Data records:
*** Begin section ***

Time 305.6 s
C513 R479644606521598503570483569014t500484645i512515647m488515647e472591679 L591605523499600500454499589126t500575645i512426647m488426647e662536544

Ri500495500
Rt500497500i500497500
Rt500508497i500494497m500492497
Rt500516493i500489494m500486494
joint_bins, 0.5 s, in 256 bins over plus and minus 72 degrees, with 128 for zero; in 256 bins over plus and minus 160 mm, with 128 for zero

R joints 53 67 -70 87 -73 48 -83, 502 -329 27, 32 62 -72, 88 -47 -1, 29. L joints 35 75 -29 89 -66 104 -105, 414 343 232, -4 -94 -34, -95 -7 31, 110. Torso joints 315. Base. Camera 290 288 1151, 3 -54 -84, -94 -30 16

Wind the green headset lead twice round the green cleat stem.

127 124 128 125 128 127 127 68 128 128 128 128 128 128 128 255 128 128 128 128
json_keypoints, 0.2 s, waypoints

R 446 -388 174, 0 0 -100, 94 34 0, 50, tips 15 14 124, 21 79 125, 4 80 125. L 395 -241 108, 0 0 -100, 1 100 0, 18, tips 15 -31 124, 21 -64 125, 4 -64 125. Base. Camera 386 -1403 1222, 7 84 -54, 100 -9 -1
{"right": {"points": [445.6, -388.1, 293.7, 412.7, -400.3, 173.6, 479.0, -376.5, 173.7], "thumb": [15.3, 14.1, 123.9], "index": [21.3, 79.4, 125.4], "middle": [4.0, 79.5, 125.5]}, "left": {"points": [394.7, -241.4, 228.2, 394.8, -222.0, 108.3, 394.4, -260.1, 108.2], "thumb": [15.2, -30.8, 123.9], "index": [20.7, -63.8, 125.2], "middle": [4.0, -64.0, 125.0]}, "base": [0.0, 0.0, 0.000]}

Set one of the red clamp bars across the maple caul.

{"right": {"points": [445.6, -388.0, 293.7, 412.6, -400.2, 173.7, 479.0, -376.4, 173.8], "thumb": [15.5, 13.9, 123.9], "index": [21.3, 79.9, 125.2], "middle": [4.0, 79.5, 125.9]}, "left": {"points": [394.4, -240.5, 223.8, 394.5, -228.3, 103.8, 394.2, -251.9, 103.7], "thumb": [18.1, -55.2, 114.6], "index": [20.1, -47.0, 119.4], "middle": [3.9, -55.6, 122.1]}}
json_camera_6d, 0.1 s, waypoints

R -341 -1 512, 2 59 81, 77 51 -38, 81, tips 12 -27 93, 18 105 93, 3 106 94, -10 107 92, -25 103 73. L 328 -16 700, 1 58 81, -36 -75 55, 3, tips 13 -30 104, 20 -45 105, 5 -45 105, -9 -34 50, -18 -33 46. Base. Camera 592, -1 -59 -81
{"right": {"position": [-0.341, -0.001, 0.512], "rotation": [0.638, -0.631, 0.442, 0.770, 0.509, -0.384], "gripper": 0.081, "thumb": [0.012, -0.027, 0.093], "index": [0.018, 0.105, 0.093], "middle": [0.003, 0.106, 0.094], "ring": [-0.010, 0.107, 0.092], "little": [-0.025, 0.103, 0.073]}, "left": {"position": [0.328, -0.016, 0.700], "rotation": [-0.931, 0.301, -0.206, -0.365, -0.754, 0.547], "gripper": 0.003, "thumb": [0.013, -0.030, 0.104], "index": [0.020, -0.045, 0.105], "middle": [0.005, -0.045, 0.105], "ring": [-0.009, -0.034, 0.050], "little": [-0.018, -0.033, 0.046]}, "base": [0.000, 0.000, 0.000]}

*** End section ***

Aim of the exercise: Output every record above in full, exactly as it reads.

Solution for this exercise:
Time 305.6 s
C513 R479644606521598503570483569014t500484645i512515647m488515647e472591679 L591605523499600500454499589126t500575645i512426647m488426647e662536544

Ri500495500
Rt500497500i500497500
Rt500508497i500494497m500492497
Rt500516493i500489494m500486494
joint_bins, 0.5 s, in 256 bins over plus and minus 72 degrees, with 128 for zero; in 256 bins over plus and minus 160 mm, with 128 for zero

R joints 53 67 -70 87 -73 48 -83, 502 -329 27, 32 62 -72, 88 -47 -1, 29. L joints 35 75 -29 89 -66 104 -105, 414 343 232, -4 -94 -34, -95 -7 31, 110. Torso joints 315. Base. Camera 290 288 1151, 3 -54 -84, -94 -30 16

Wind the green headset lead twice round the green cleat stem.

127 124 128 125 128 127 127 68 128 128 128 128 128 128 128 255 128 128 128 128
json_keypoints, 0.2 s, waypoints

R 446 -388 174, 0 0 -100, 94 34 0, 50, tips 15 14 124, 21 79 125, 4 80 125. L 395 -241 108, 0 0 -100, 1 100 0, 18, tips 15 -31 124, 21 -64 125, 4 -64 125. Base. Camera 386 -1403 1222, 7 84 -54, 100 -9 -1
{"right": {"points": [445.6, -388.1, 293.7, 412.7, -400.3, 173.6, 479.0, -376.5, 173.7], "thumb": [15.3, 14.1, 123.9], "index": [21.3, 79.4, 125.4], "middle": [4.0, 79.5, 125.5]}, "left": {"points": [394.7, -241.4, 228.2, 394.8, -222.0, 108.3, 394.4, -260.1, 108.2], "thumb": [15.2, -30.8, 123.9], "index": [20.7, -63.8, 125.2], "middle": [4.0, -64.0, 125.0]}, "base": [0.0, 0.0, 0.000]}

Set one of the red clamp bars across the maple caul.

{"right": {"points": [445.6, -388.0, 293.7, 412.6, -400.2, 173.7, 479.0, -376.4, 173.8], "thumb": [15.5, 13.9, 123.9], "index": [21.3, 79.9, 125.2], "middle": [4.0, 79.5, 125.9]}, "left": {"points": [394.4, -240.5, 223.8, 394.5, -228.3, 103.8, 394.2, -251.9, 103.7], "thumb": [18.1, -55.2, 114.6], "index": [20.1, -47.0, 119.4], "middle": [3.9, -55.6, 122.1]}}
json_camera_6d, 0.1 s, waypoints

R -341 -1 512, 2 59 81, 77 51 -38, 81, tips 12 -27 93, 18 105 93, 3 106 94, -10 107 92, -25 103 73. L 328 -16 700, 1 58 81, -36 -75 55, 3, tips 13 -30 104, 20 -45 105, 5 -45 105, -9 -34 50, -18 -33 46. Base. Camera 592, -1 -59 -81
{"right": {"position": [-0.341, -0.001, 0.512], "rotation": [0.638, -0.631, 0.442, 0.770, 0.509, -0.384], "gripper": 0.081, "thumb": [0.012, -0.027, 0.093], "index": [0.018, 0.105, 0.093], "middle": [0.003, 0.106, 0.094], "ring": [-0.010, 0.107, 0.092], "little": [-0.025, 0.103, 0.073]}, "left": {"position": [0.328, -0.016, 0.700], "rotation": [-0.931, 0.301, -0.206, -0.365, -0.754, 0.547], "gripper": 0.003, "thumb": [0.013, -0.030, 0.104], "index": [0.020, -0.045, 0.105], "middle": [0.005, -0.045, 0.105], "ring": [-0.009, -0.034, 0.050], "little": [-0.018, -0.033, 0.046]}, "base": [0.000, 0.000, 0.000]}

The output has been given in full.